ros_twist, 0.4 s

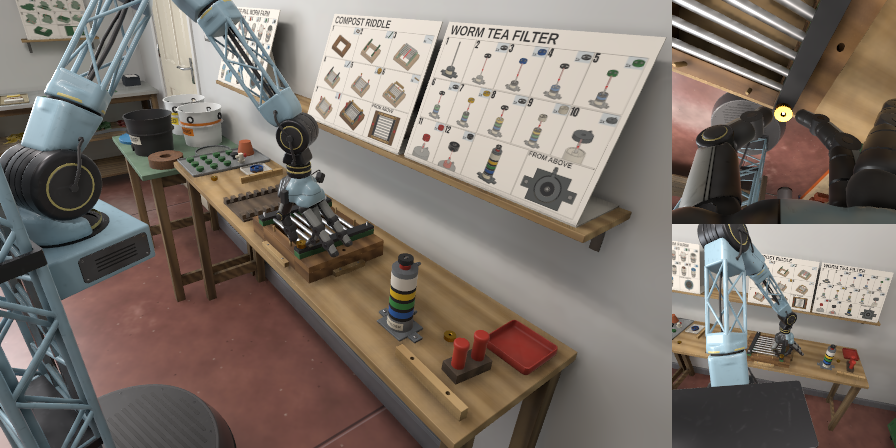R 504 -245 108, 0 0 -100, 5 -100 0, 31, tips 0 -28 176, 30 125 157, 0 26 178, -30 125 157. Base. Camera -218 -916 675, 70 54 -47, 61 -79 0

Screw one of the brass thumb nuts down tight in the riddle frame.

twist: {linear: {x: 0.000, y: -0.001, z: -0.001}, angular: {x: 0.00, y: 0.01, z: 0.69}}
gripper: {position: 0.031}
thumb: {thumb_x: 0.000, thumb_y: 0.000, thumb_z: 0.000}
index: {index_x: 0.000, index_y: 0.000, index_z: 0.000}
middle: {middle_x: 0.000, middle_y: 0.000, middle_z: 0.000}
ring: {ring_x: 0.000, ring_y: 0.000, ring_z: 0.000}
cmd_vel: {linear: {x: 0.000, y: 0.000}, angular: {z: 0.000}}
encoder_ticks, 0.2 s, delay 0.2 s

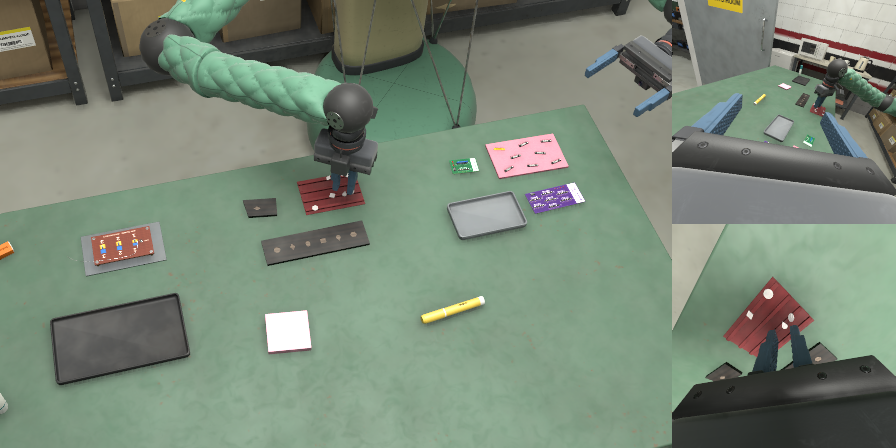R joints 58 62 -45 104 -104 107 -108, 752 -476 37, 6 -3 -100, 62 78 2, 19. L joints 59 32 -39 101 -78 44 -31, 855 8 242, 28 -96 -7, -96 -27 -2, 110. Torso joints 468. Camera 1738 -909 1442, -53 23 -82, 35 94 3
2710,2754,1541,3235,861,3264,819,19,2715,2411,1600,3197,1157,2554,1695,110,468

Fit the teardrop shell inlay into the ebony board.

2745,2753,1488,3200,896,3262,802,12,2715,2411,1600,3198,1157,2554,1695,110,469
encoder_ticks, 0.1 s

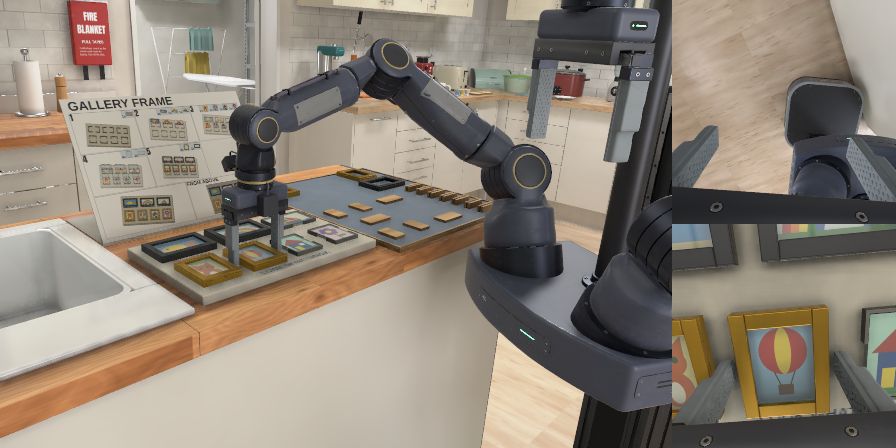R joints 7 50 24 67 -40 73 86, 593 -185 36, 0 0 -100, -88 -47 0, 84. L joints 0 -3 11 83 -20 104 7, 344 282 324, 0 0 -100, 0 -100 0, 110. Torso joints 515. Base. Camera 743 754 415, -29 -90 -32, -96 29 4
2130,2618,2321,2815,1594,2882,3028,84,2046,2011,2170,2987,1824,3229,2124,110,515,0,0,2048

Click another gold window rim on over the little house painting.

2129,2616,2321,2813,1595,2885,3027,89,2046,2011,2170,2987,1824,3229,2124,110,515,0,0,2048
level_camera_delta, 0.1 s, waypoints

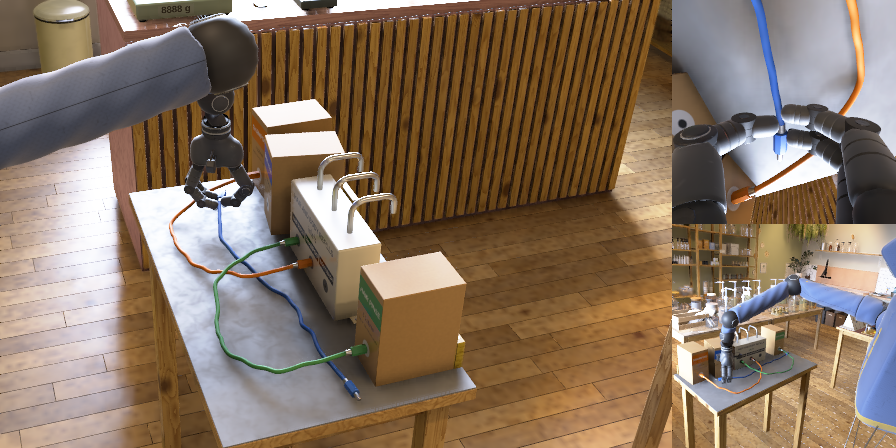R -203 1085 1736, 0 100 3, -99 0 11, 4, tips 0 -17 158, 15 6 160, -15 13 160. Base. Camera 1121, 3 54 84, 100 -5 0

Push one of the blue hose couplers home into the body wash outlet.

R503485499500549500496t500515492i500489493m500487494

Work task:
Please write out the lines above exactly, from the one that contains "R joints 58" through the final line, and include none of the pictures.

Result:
R joints 58 62 -45 104 -104 107 -108, 752 -476 37, 6 -3 -100, 62 78 2, 19. L joints 59 32 -39 101 -78 44 -31, 855 8 242, 28 -96 -7, -96 -27 -2, 110. Torso joints 468. Camera 1738 -909 1442, -53 23 -82, 35 94 3
2710,2754,1541,3235,861,3264,819,19,2715,2411,1600,3197,1157,2554,1695,110,468

Fit the teardrop shell inlay into the ebony board.

2745,2753,1488,3200,896,3262,802,12,2715,2411,1600,3198,1157,2554,1695,110,469
encoder_ticks, 0.1 s

R joints 7 50 24 67 -40 73 86, 593 -185 36, 0 0 -100, -88 -47 0, 84. L joints 0 -3 11 83 -20 104 7, 344 282 324, 0 0 -100, 0 -100 0, 110. Torso joints 515. Base. Camera 743 754 415, -29 -90 -32, -96 29 4
2130,2618,2321,2815,1594,2882,3028,84,2046,2011,2170,2987,1824,3229,2124,110,515,0,0,2048

Click another gold window rim on over the little house painting.

2129,2616,2321,2813,1595,2885,3027,89,2046,2011,2170,2987,1824,3229,2124,110,515,0,0,2048
level_camera_delta, 0.1 s, waypoints

R -203 1085 1736, 0 100 3, -99 0 11, 4, tips 0 -17 158, 15 6 160, -15 13 160. Base. Camera 1121, 3 54 84, 100 -5 0

Push one of the blue hose couplers home into the body wash outlet.

R503485499500549500496t500515492i500489493m500487494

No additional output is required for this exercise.